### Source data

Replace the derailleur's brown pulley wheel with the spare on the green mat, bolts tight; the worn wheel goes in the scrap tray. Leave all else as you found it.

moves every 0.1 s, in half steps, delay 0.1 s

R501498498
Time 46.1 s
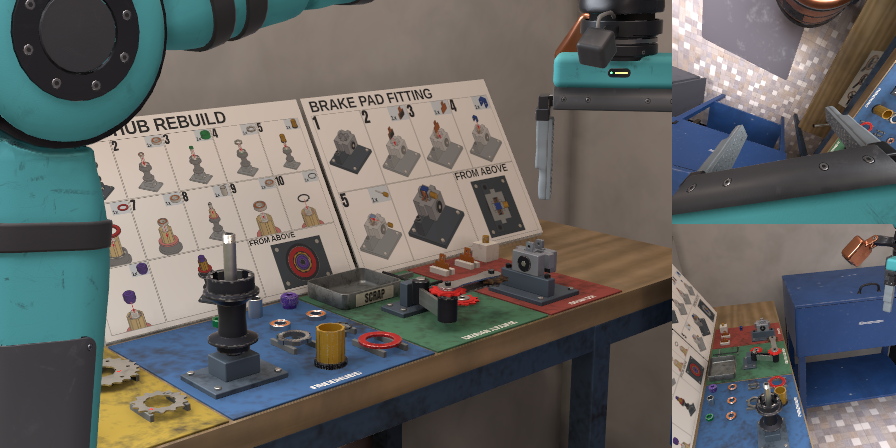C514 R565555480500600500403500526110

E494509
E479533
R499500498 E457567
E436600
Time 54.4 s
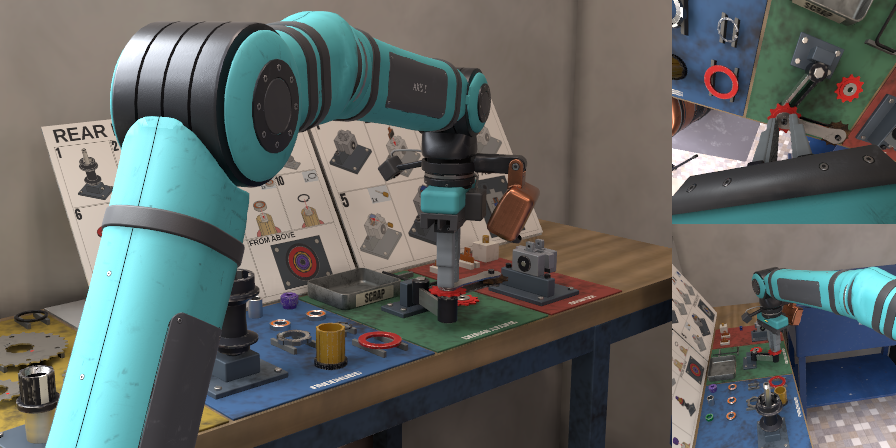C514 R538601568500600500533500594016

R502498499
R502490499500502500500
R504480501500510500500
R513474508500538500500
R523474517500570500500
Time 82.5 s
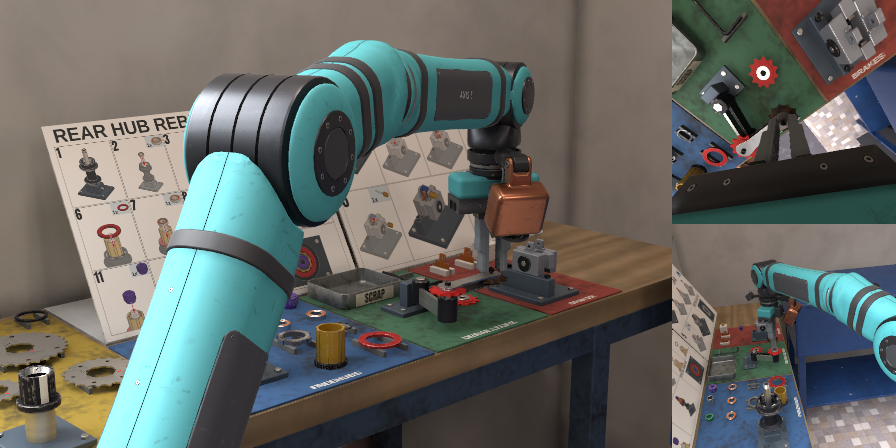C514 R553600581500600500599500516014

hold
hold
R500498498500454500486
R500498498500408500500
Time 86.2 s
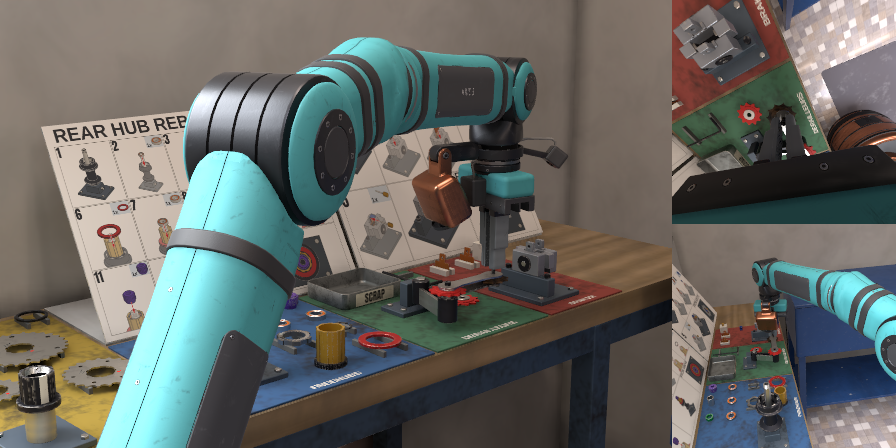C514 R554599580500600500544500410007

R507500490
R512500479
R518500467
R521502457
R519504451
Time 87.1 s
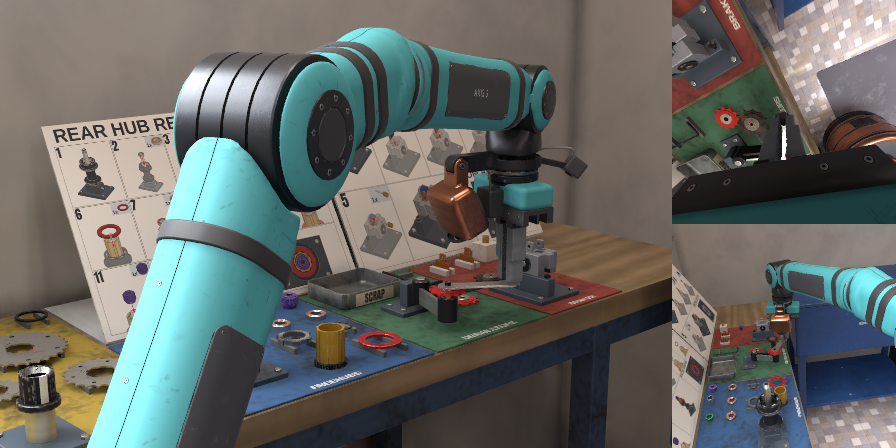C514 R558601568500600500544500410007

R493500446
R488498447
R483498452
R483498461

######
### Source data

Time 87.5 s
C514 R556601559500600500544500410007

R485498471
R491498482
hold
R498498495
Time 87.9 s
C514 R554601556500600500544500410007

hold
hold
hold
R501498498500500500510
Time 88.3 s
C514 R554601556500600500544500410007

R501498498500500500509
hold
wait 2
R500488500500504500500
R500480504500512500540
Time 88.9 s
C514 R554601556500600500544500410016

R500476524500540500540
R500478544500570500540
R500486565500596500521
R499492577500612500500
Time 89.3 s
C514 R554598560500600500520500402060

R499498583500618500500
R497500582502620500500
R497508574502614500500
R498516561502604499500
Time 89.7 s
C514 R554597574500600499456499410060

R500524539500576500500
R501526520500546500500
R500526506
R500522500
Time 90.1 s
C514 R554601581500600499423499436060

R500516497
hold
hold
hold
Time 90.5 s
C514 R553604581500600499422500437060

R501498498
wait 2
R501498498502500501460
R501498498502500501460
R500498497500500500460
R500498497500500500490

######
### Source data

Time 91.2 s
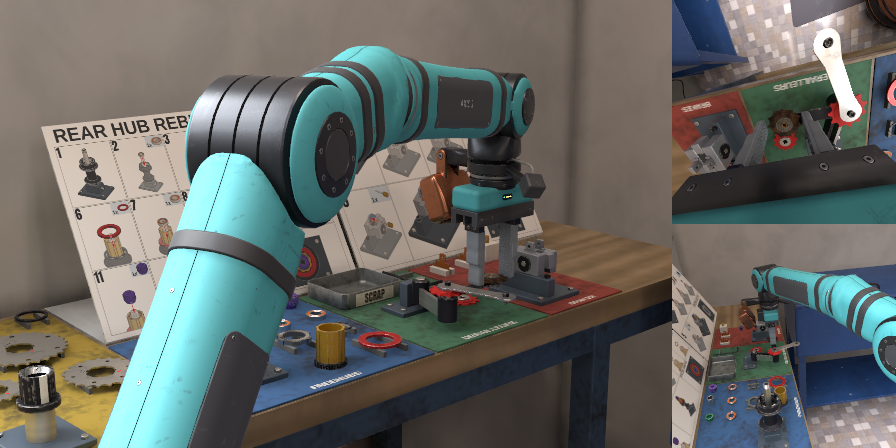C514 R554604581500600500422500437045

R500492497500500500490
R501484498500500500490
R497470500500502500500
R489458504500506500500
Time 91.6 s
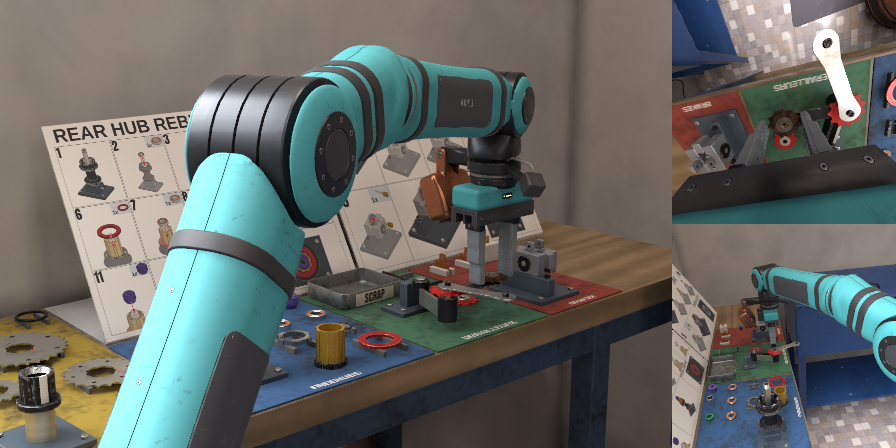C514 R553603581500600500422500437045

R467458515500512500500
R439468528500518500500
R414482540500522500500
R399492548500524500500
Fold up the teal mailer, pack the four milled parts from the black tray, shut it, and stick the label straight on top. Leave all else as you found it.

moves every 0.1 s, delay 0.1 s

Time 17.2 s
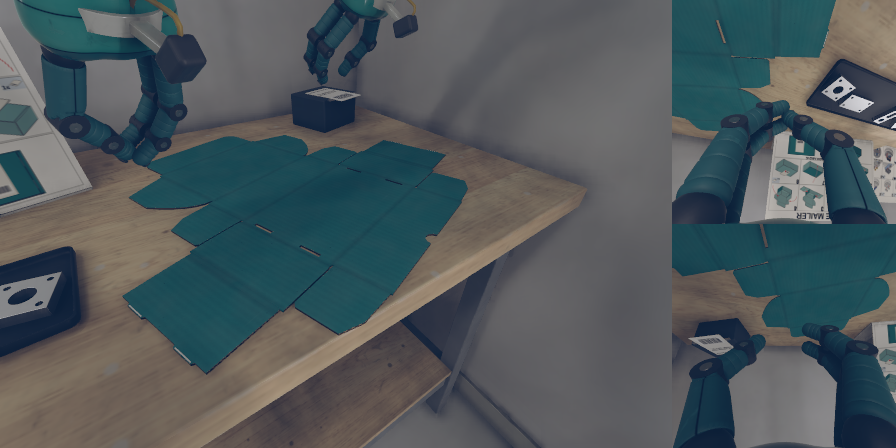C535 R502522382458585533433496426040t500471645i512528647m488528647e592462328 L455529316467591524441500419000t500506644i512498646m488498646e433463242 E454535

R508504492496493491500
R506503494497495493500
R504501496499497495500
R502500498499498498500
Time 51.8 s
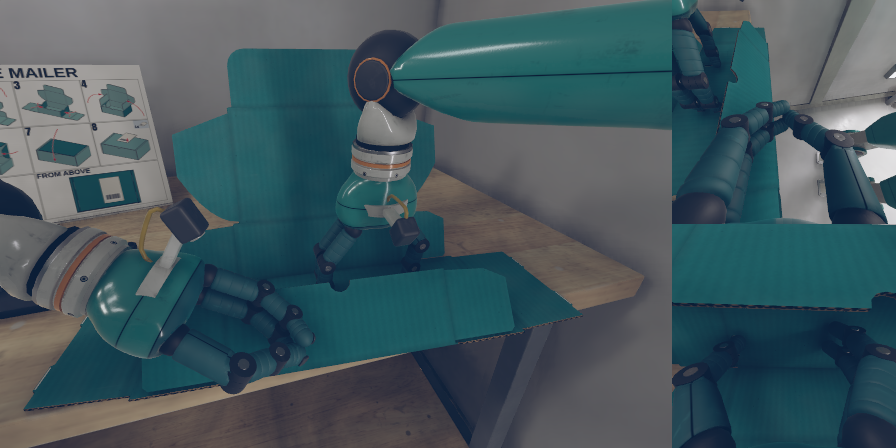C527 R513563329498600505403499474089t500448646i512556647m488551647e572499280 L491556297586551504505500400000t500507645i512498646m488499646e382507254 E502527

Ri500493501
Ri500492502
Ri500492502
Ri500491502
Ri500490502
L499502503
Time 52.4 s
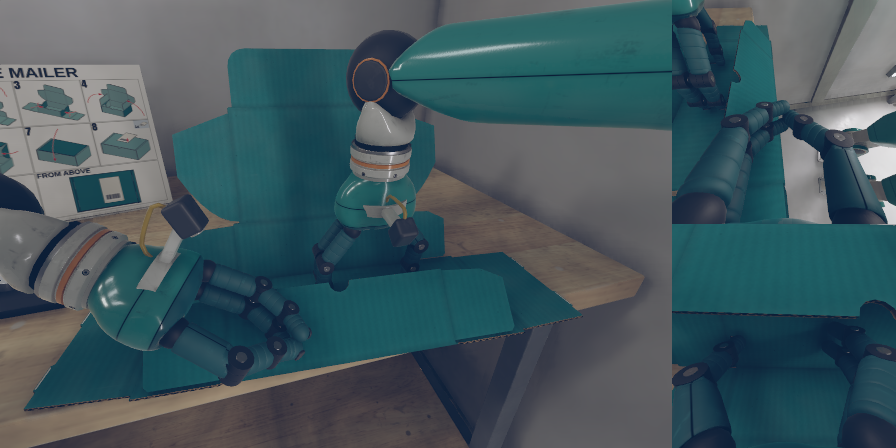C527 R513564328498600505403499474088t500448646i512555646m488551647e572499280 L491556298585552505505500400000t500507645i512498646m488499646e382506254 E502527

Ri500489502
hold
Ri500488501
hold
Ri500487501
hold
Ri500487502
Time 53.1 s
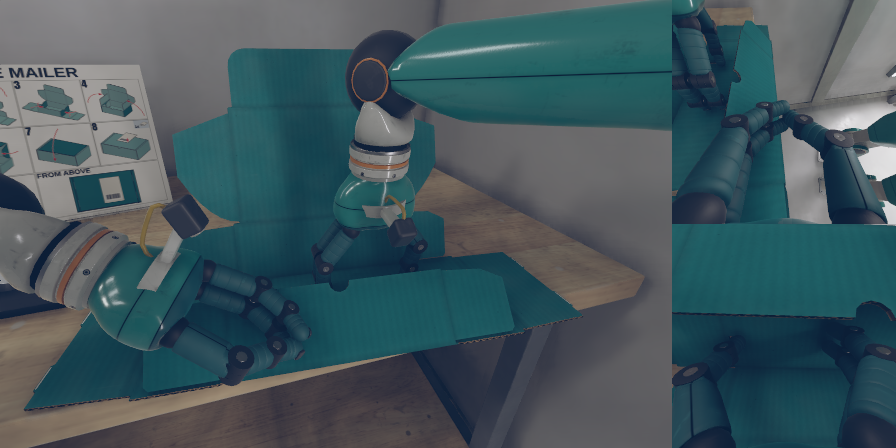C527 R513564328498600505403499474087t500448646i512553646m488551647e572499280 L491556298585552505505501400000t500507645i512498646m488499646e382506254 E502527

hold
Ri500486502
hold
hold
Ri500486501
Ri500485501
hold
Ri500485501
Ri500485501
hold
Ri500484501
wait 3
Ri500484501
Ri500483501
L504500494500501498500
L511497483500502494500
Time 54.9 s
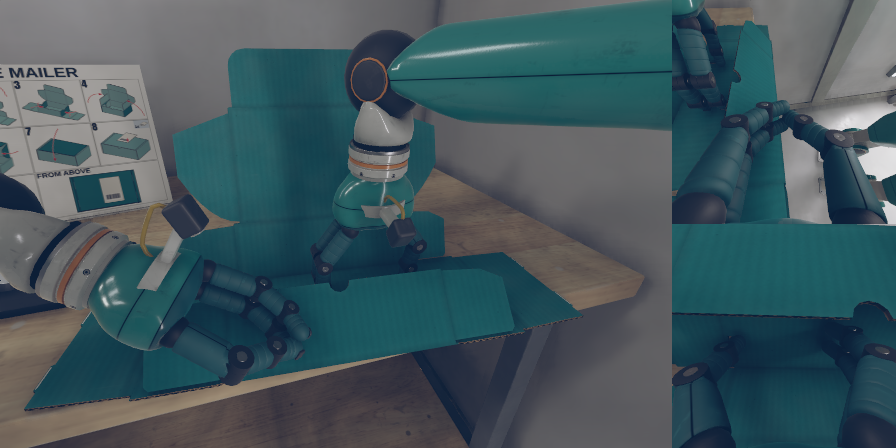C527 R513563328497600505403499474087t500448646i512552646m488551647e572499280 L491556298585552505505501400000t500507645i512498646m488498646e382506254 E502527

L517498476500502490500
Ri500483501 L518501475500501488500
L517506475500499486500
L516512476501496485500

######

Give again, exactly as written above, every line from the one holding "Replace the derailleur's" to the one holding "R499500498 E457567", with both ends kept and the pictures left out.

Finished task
Replace the derailleur's brown pulley wheel with the spare on the green mat, bolts tight; the worn wheel goes in the scrap tray. Leave all else as you found it.

moves every 0.1 s, in half steps, delay 0.1 s

R501498498
Time 46.1 s
C514 R565555480500600500403500526110

E494509
E479533
R499500498 E457567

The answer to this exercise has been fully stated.